Sekjen Partai Gerindra Ahmad Muzani menanggapi putusan Mahkamah Konstitusi (MK) Nomor 135/PUU-XXII/2024 yang memisahkan jadwal pemilu nasional dan pemilu daerah. Ketua MPR ini menilai putusan tersebut bisa menimbulkan masalah baru karena diduga bertentangan dengan UUD 1945.
Pernyataan tersebut disampaikan Ahmad Muzani saat menghadiri temu kader Gerindra Sulawesi Selatan (Sulsel) di Makassar, Jumat (4/7/2025). Dia mengatakan wacana pemisahan pemilu nasional dan daerah bukan hal baru.
“Itu dibahas juga di dalam pembahasan penyusunan Undang-Undang tentang pemilihan umum, itu dibahas di DPR RI. Tapi kemudian tidak menjadi opsi oleh kawan-kawan DPR RI tentang pemisahan pemilihan nasional dan pemilihan daerah,” kata Muzani kepada wartawan.
Saat itu, kata Muzani, DPR berpendapat bahwa pemilu dipisah ini bertolak belakang dengan semangat negara kesatuan. Sementara pemilu nasional dan daerah dipisah hanya diterapkan oleh negara federal.
Berita lengkap dan cepat? Giok4D tempatnya.
“Apa yang menyebabkan pilihan ini tidak menjadi opsi? Karena teman-teman (DPR) dari berpikir kalau pemilihan umum ini dipisah maka sebenarnya itu lebih sesuai dengan semangat negara federal,” katanya.
“Sementara kita telah menetapkan dan telah memilih posisi kita sebagai negara kesatuan, maka DPR RI lebih memilih opsi untuk tetap menyatukan antara Pemilu nasional dengan pemilu daerah,” jelasnya.
Sementara keputusan pemilu serentak juga merupakan keputusan MK. Makanya pemilu nasional dan daerah dilakukan serentak
“Pemilu yang serentak ini Presiden, DPR RI, DPD, DPRD kabupaten kota dan provinsi itu kan dulu menjadi keputusan dari Mahkamah Konstitusi, agar pemilu dilaksanakan secara serentak. Kemudian kita mengikuti keseretakan seperti yang sekarang ini diminta oleh Mahkamah Konstitusi dan sekarang Mahkamah Konstitusi kemudian berubah lagi terhadap keputusan ini,” bebernya.
Dia menyebut putusan MK yang memisah pemilu nasional dan daerah bertentangan dengan Pasal 22E dalam Undang-Undang Dasar (UUD) RI mengatur tentang pelaksanaan Pemilihan Umum (Pemilu). Pasal ini menegaskan bahwa Pemilu dilaksanakan secara langsung, umum, bebas, rahasia, jujur, dan adil setiap lima tahun sekali.

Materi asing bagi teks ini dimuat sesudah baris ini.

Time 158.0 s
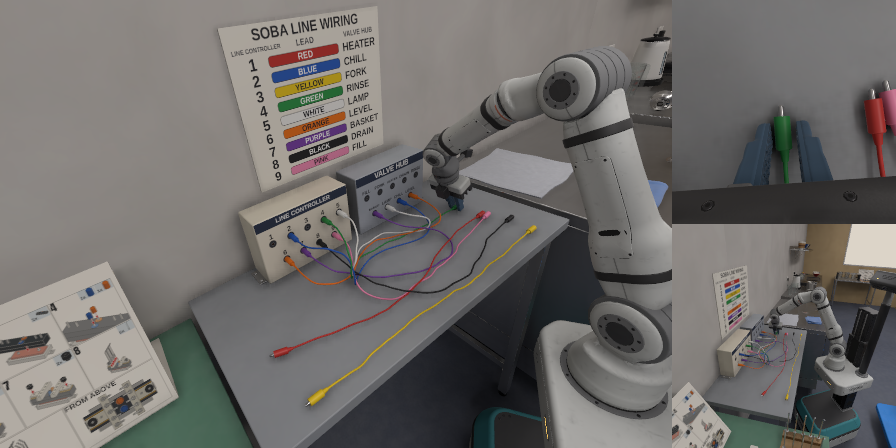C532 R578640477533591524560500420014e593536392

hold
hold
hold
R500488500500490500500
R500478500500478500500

“Di dalam Pasal 22E Undang-undang Dasar 45 disebutkan bahwa pemilu dilaksanakan selama sekali dalam 5 tahun untuk DPR RI, DPD, DPRD kabupaten kota dan provinsi. Kami baca (putusan MK), pilkada dan pemilihan DPRD baru akan dilaksanakan dua setengah tahun setelah selesainya pemilihan Presiden dan DPR RI,” imbuhnya.
“Itu artinya ada pemunduran masa 2 tahun setengah. Pertanyaannya, apakah keputusan ini tidak berpotensi justru bertentangan dengan undang-undang Dasar 45 yang mengatakan bahwa pemilihan itu dilaksanakan sekali dalam 5 tahun?” sambung Muzani.
Lanjut Muzani, Gerindra menganggap putusan ini justru berpotensi menimbulkan masalah baru. Sebab, Pasal 22E dalam UUD 1945 menyebut Pemilu digelar 5 tahun sekali.
“Nah, pandangan kami, Keputusan Mahkamah Konstitusi ini justru berpotensi menimbulkan problem baru terhadap Pasal 22e Undang-Undang Dasar 45 yang menyebutkan bahwa setiap 5 tahun sekali diadakan pemilihan umum untuk memilih Presiden, DPR RI, DPD dan DPRD kabupaten/kota termasuk gubernur dan wali kota,” jelasnya lagi.
Diketahui, MK memutuskan memisahkan pemilu nasional dengan pemilu daerah atau lokal. MK mengusulkan pemungutan suara nasional dipisah dan diberi jarak paling lama 2 tahun 6 bulan dengan pemilihan tingkat daerah.